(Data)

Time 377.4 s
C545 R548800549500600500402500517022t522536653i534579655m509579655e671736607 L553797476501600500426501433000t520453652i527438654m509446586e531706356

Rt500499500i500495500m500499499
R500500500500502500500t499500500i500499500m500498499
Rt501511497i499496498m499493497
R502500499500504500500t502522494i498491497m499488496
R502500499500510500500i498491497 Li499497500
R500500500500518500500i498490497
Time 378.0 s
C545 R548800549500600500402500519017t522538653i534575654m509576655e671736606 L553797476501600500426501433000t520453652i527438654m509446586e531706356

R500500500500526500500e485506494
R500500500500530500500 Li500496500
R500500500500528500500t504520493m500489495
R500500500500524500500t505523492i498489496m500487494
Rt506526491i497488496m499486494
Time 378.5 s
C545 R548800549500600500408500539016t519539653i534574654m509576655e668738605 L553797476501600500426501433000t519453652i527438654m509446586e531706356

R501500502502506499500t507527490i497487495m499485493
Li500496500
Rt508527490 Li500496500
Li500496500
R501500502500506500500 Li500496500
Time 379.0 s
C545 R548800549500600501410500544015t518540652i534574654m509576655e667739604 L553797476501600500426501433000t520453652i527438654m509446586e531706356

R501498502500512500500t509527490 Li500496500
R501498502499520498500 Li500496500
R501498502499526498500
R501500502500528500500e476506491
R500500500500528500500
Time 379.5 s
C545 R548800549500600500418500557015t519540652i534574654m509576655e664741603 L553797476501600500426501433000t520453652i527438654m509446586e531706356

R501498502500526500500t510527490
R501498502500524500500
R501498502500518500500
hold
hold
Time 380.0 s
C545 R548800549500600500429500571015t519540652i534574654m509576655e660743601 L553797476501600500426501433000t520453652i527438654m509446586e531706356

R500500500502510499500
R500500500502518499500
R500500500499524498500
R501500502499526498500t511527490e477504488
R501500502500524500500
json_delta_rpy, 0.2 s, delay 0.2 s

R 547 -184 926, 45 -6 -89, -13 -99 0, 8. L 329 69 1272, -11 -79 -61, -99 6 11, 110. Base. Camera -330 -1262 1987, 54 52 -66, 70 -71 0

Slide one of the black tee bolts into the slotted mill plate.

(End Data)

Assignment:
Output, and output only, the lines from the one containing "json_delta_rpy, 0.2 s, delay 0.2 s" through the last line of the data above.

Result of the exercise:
json_delta_rpy, 0.2 s, delay 0.2 s

R 547 -184 926, 45 -6 -89, -13 -99 0, 8. L 329 69 1272, -11 -79 -61, -99 6 11, 110. Base. Camera -330 -1262 1987, 54 52 -66, 70 -71 0

Slide one of the black tee bolts into the slotted mill plate.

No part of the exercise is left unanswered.